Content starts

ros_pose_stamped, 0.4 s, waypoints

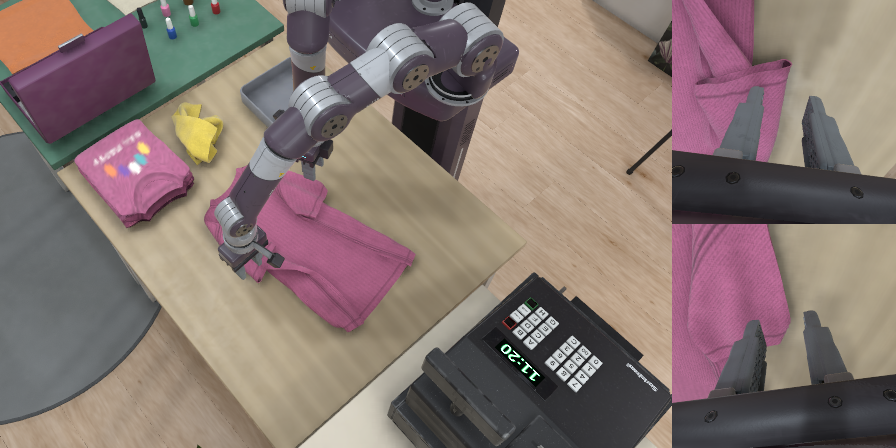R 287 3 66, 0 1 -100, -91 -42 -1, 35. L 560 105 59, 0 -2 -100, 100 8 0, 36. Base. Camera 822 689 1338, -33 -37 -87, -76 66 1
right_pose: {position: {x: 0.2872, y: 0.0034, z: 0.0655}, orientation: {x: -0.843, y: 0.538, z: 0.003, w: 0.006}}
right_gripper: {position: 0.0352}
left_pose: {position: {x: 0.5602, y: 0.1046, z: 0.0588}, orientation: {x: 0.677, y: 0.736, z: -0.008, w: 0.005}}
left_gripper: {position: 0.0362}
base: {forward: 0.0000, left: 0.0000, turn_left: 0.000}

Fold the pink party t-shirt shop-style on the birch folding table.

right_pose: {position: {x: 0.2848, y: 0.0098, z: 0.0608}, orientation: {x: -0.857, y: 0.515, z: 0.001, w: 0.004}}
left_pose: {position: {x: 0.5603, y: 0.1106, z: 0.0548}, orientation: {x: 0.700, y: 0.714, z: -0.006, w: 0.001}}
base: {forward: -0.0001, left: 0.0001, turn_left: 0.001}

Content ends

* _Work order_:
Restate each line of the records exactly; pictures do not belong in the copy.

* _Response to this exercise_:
ros_pose_stamped, 0.4 s, waypoints

R 287 3 66, 0 1 -100, -91 -42 -1, 35. L 560 105 59, 0 -2 -100, 100 8 0, 36. Base. Camera 822 689 1338, -33 -37 -87, -76 66 1
right_pose: {position: {x: 0.2872, y: 0.0034, z: 0.0655}, orientation: {x: -0.843, y: 0.538, z: 0.003, w: 0.006}}
right_gripper: {position: 0.0352}
left_pose: {position: {x: 0.5602, y: 0.1046, z: 0.0588}, orientation: {x: 0.677, y: 0.736, z: -0.008, w: 0.005}}
left_gripper: {position: 0.0362}
base: {forward: 0.0000, left: 0.0000, turn_left: 0.000}

Fold the pink party t-shirt shop-style on the birch folding table.

right_pose: {position: {x: 0.2848, y: 0.0098, z: 0.0608}, orientation: {x: -0.857, y: 0.515, z: 0.001, w: 0.004}}
left_pose: {position: {x: 0.5603, y: 0.1106, z: 0.0548}, orientation: {x: 0.700, y: 0.714, z: -0.006, w: 0.001}}
base: {forward: -0.0001, left: 0.0001, turn_left: 0.001}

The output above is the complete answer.